Ich nickte. Das war nicht unser Tag.
Als er aufstand, legte er seinen Schlüsselbund auf den kleinen Tisch, der zwischen den Liegestühlen stand.
»Was soll das?«, fragte ich.
»Es gibt keine Blumen zu gießen«, sagte Georg, »Du kannst die Wohnung für ein halbes Jahr haben. Mindestens.
Ich geh nach Brasilien.«
Ich setzte mich wieder, nahm den Schlüssel in die Hand.
Georg winkte ab. Es gab nicht viel zu erzählen. Er würde für einen alten Freund in der Nähe von Sao Paulo eine Villa bauen. Er hatte vor ein paar Wochen ein paar Skizzen rüber gefaxt. Sie hatten gefallen.
Ich brachte Georg zur Tür und legte den Schlüssel auf die Schuhkiste im Flur. Dann ging ich in mein Zimmer.
Ich legte eine Platte von Mozart auf. Das mache ich immer, wenn mich was bewegt und ich die Richtung noch nicht weiß. Mozart wirkt klärend. Er reduziert die eigenen Gedanken auf ein gesundes Maß. Das ist der Spott, der in der Musik liegt.
Georg hatte mich nicht gebeten, ihn zum Flieger zu bringen. Ich hatte nicht gefragt. Ich folgte dem Hauptthema der Streicher und ließ Georgs Flieger vor meinen Augen starten. Dann war er fort.
Zuerst war ich wütend. Ich spürte Verrat. In Stunden gemeinsamen Schweigens hatten wir uns darauf geeinigt, dass Georgs Leben vorbei war und auch ich schon den Zenit überschritten hatte. Aber dann schlichen sich Bilder von Palmen, Skylines von Städten und ein böser, wilder Rhythmus in mein Denken. Mein Gott, dachte ich, Brasilien ist herrlich und weit.

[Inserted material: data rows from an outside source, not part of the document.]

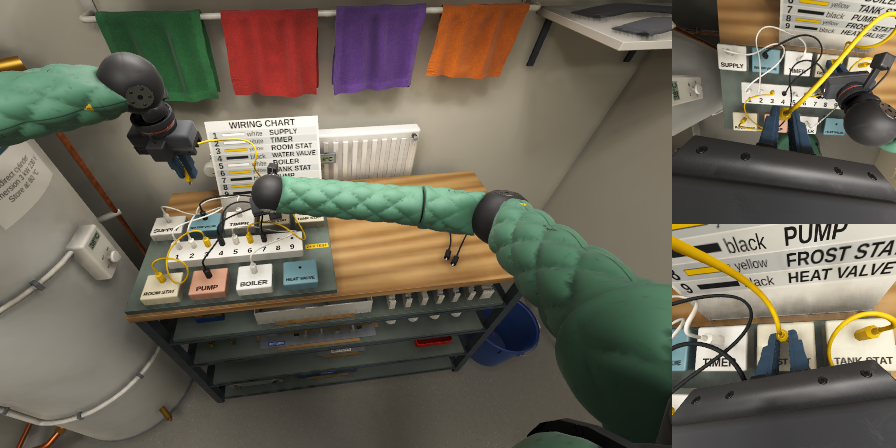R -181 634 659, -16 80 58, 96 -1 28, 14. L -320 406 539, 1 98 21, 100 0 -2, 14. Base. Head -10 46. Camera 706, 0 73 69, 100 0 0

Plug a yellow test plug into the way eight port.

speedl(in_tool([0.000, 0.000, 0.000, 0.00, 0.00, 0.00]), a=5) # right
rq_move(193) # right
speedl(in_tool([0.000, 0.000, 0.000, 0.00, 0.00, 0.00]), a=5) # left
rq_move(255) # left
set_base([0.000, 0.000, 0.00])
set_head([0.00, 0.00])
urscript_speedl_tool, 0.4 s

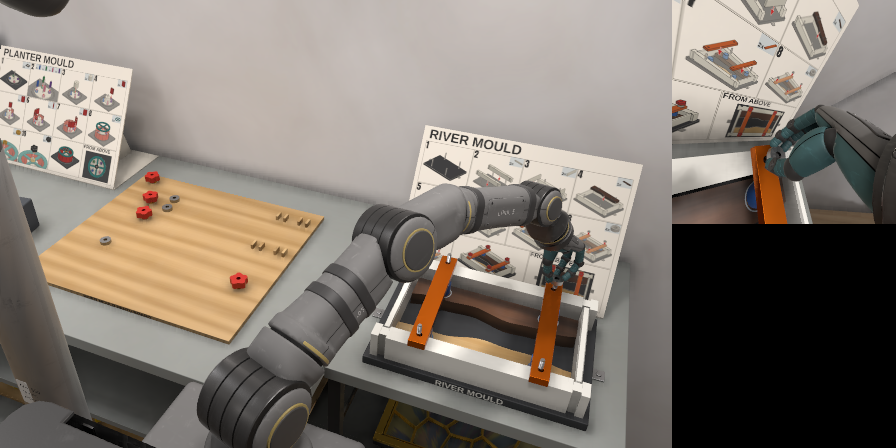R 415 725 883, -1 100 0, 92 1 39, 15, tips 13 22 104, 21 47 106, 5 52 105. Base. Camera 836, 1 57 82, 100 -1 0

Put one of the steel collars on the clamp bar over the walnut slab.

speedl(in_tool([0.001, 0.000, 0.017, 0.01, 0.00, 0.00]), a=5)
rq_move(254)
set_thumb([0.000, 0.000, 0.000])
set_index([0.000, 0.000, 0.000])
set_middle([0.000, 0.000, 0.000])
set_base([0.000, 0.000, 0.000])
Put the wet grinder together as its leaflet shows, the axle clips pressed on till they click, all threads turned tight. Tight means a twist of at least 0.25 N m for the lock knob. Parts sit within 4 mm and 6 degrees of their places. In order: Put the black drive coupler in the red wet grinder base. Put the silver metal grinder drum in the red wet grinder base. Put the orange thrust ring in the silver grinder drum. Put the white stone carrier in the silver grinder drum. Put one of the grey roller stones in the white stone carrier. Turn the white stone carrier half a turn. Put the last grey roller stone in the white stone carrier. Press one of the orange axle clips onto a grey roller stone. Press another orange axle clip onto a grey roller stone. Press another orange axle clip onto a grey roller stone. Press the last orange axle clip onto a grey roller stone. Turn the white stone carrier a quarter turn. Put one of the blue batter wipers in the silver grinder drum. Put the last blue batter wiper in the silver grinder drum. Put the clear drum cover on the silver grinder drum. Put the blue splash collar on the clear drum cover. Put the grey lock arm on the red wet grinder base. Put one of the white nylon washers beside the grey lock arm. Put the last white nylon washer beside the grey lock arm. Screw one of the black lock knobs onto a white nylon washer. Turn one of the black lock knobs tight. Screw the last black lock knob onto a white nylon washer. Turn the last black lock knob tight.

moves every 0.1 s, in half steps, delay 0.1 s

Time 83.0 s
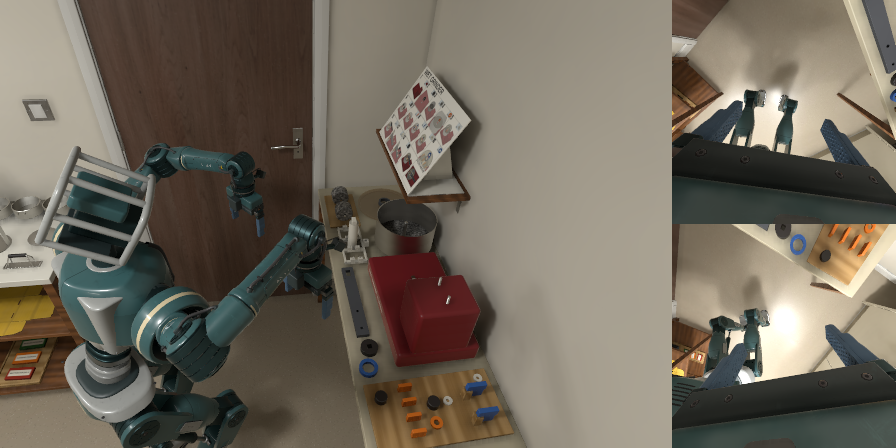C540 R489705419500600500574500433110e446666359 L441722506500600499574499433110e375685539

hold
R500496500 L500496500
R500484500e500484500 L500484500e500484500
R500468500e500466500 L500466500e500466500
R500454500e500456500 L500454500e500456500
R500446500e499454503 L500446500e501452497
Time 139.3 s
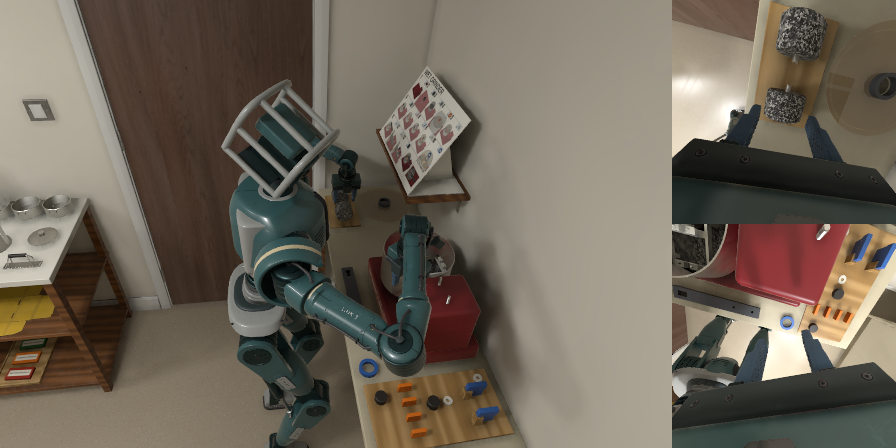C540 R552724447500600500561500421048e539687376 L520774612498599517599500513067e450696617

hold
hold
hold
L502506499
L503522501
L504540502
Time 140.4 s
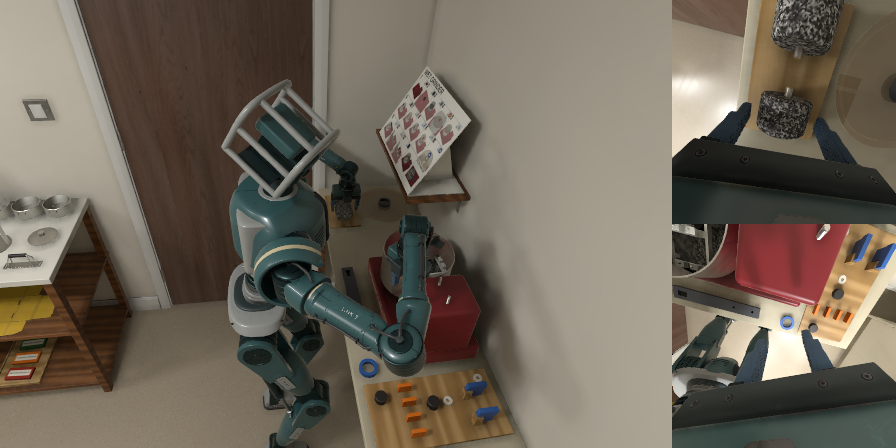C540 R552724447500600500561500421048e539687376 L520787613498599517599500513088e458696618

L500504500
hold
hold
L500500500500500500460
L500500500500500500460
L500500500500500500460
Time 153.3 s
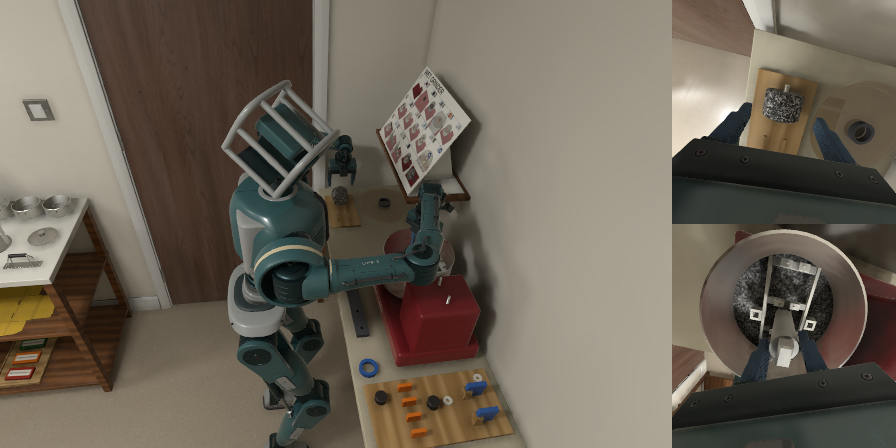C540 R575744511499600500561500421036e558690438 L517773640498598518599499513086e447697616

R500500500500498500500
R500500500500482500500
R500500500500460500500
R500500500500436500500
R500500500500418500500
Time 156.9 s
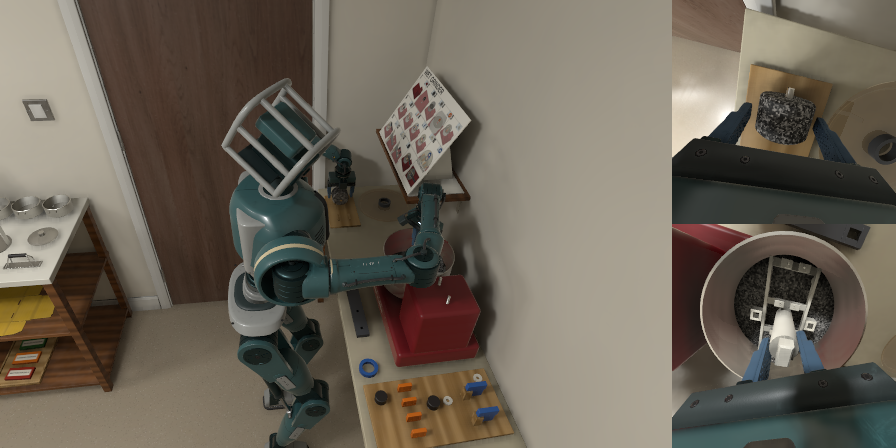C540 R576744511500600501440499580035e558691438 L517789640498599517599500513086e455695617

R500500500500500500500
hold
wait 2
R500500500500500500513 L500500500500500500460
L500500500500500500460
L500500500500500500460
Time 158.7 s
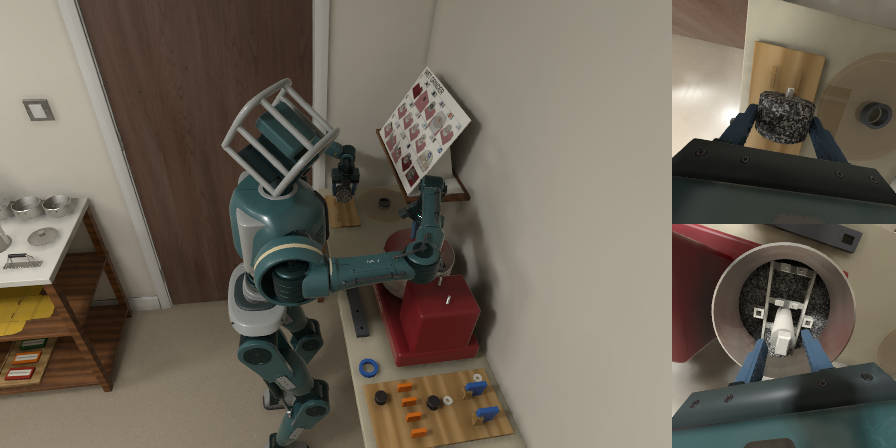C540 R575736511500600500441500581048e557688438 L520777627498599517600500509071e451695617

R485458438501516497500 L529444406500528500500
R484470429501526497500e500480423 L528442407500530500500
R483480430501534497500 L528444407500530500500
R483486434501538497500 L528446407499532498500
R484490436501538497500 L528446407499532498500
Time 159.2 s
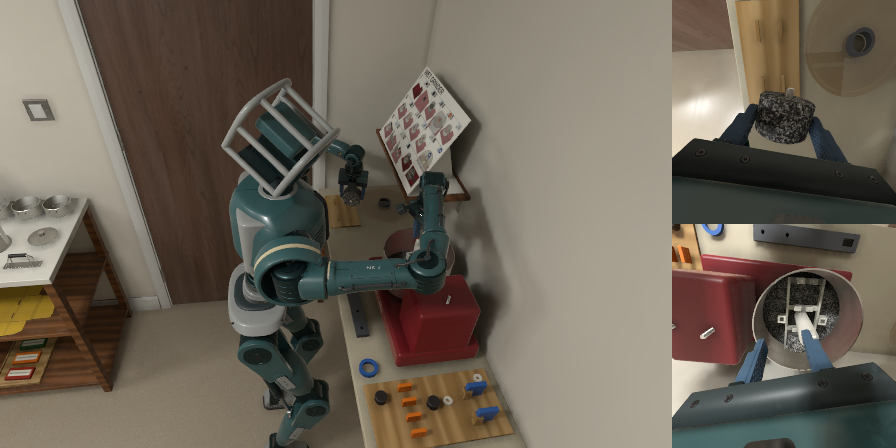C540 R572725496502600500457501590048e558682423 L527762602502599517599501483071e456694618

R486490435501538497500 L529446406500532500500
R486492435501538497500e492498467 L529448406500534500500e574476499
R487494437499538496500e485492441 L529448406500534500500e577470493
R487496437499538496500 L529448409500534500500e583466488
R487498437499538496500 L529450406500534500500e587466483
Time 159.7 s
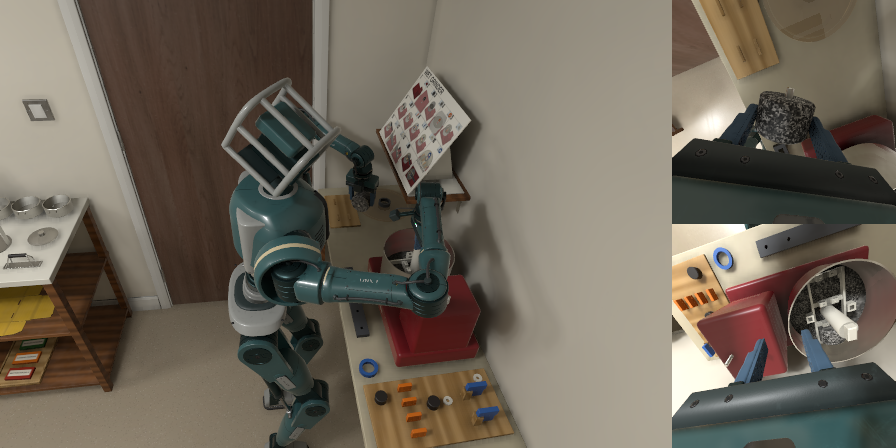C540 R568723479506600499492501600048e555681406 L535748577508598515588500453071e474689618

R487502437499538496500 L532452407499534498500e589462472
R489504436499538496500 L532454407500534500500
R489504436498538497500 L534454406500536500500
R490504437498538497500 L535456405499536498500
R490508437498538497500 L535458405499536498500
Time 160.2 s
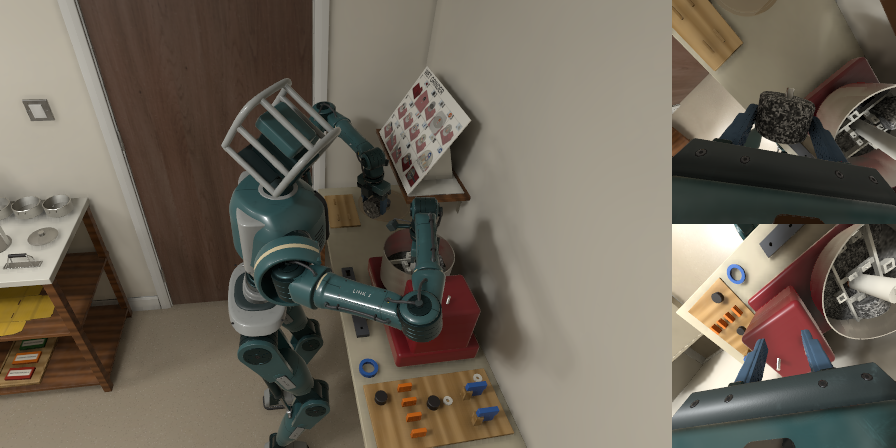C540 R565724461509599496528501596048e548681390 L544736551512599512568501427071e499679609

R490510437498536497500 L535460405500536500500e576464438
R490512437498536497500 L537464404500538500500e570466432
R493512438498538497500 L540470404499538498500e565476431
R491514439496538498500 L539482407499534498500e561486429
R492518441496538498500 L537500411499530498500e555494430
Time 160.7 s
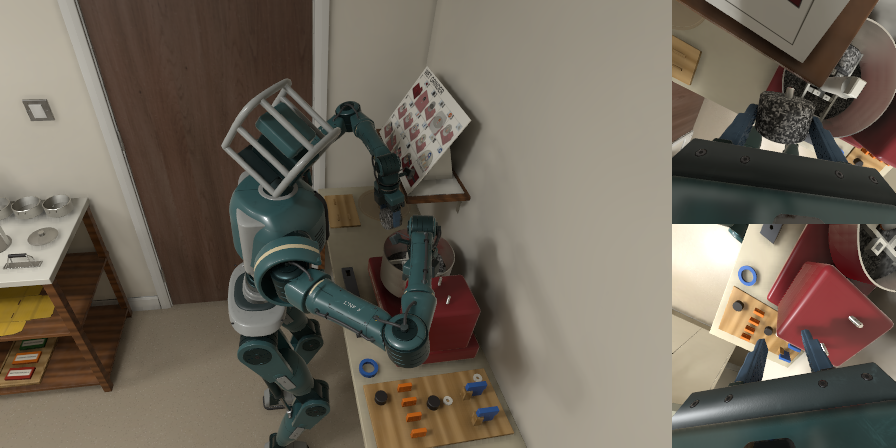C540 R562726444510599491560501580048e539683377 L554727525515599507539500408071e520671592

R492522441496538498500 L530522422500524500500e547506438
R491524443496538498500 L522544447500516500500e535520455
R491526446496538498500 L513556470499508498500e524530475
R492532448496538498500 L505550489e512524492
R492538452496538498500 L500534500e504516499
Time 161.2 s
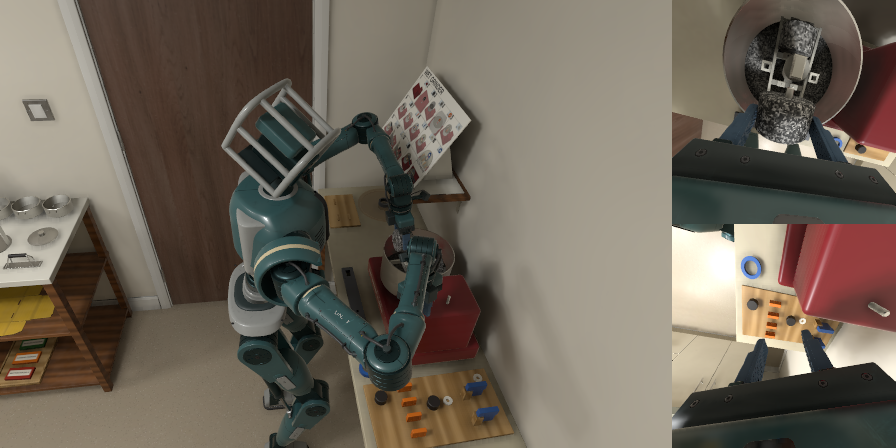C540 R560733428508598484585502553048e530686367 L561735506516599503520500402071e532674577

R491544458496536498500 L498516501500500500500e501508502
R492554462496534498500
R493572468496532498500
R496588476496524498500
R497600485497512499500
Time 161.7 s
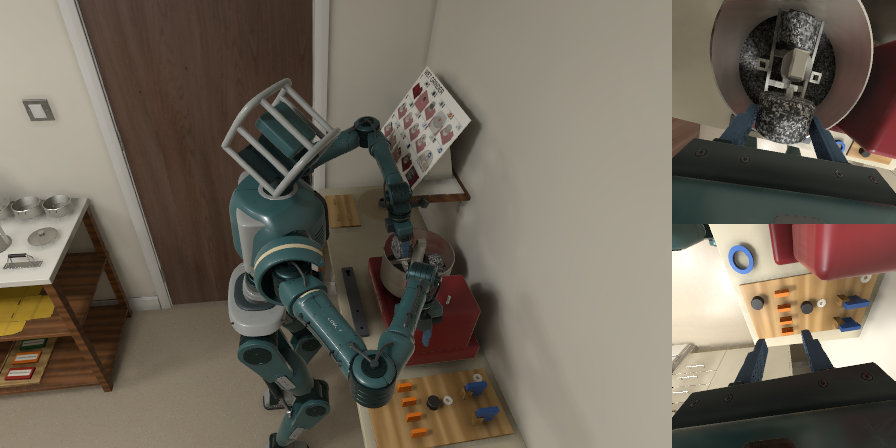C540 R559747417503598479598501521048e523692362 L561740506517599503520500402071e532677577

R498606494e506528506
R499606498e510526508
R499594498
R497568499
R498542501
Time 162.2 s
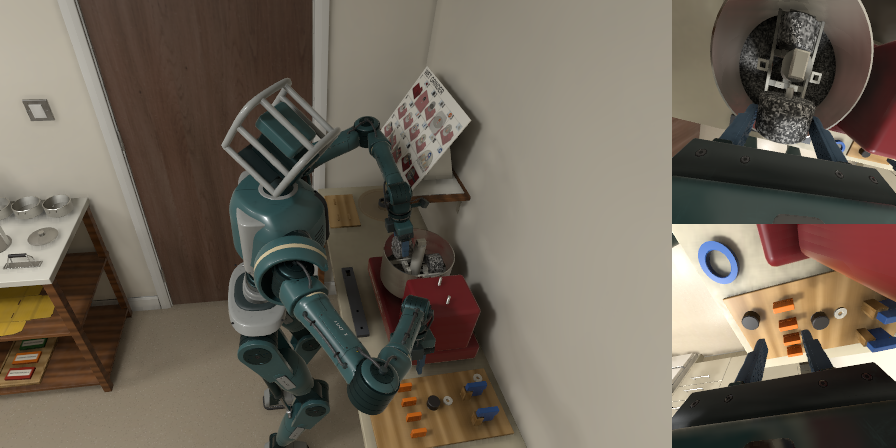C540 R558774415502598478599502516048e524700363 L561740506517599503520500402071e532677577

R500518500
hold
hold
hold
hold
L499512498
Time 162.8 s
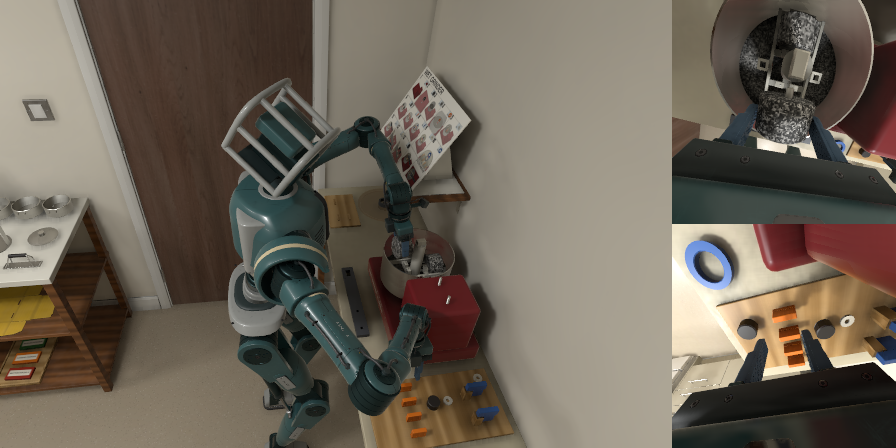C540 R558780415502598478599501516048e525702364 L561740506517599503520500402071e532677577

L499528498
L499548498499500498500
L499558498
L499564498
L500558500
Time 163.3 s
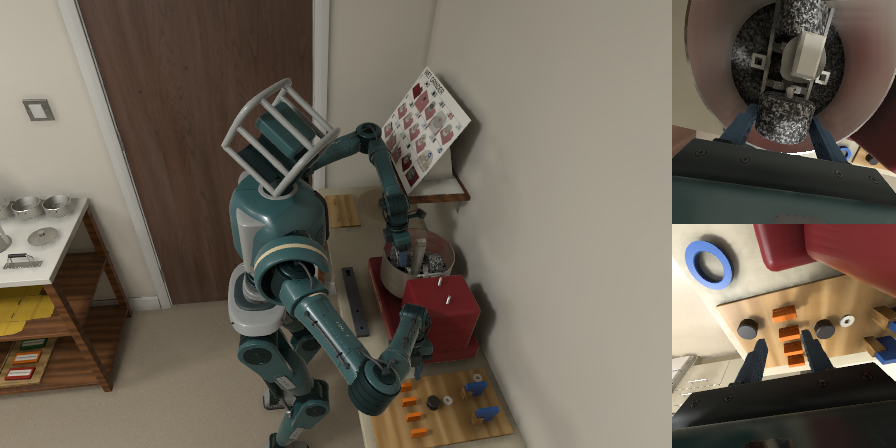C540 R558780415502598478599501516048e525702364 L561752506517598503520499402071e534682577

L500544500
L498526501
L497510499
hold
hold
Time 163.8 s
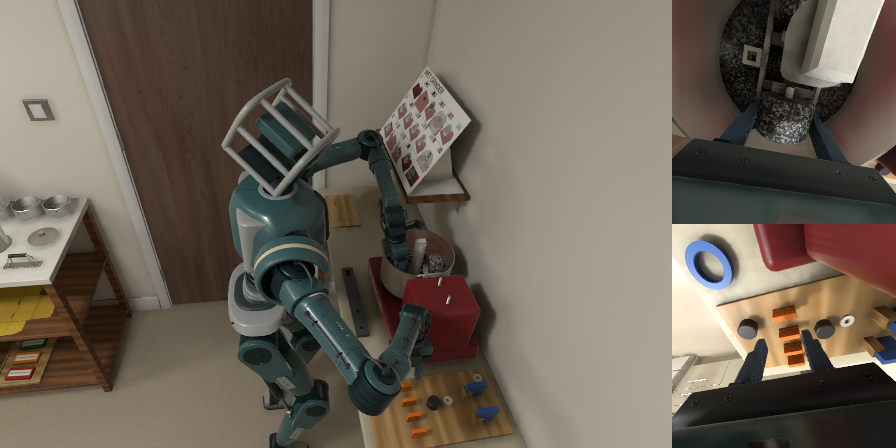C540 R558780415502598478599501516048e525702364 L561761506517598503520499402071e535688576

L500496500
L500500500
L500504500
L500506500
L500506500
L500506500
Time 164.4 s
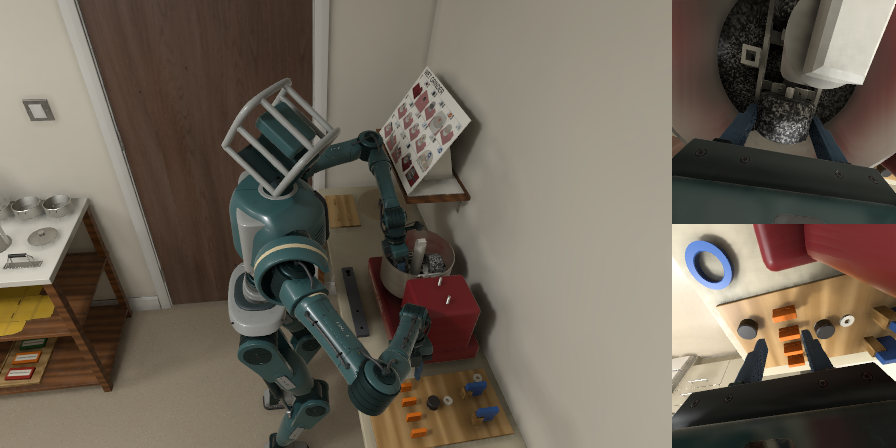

Statt der Welt zu zeigen, was eine Harke ist, hatte ich mich im Kleinkrieg mit Karen verzettelt, hatte mich betrunken, um Liebe gebettelt, Geschirr zerschlagen, Zusammengehörigkeit beschworen. Mit Vorwürfen und Gebrüll hatte ich gegen das Verschwinden der Liebe und Migräne, Übelkeit und Langeweile gekämpft.
Ich war vierundzwanzig, wurde fünfundzwanzig, und nichts hatte sich geändert.
Mit fünfundzwanzig kann man nicht mehr tun, als ginge einen das alles nichts an. Mit fünfundzwanzig ist man nicht mehr jung. Dafür ist die Zeit zu schnell, auch wenn alle das Gegenteil behaupten. Es gibt keinen Grund, ihnen zu glauben. Sie sind nur auf ihre Sicherheit bedacht. Sie haben Angst. Sie haben Angst vor allen, bei denen der Verfall noch nicht soweit vorangeschritten ist. Sie sagen, dass man noch Zeit hat, dass man wählen kann. Das sind lauter Lügen. Sie wollen, dass man ihnen vom Leib bleibt. Deshalb erfinden sie das Ding mit der Sicherheit. Das mit der Sicherheit ist raffiniert. Verfall macht raffiniert. Verfall macht klug. Nur wer klug ist, kann sich den Bauspar- und Postsparbuchtrick ausdenken. Die Klugheit ist der einzig positive Aspekt des Verfalls. Wenn man das nicht schafft, kann man gleich einpacken. Das hat nichts mit Intelligenz zu tun. Mir haben sie
immer gesagt, ich sei intelligent. Es hat einen Scheiß genützt.
Nachdem die Platte zu Ende war, war ich traurig.
Ich hasse es, zurückzubleiben.
Es tat mir weh, dass Georg nicht mehr da war.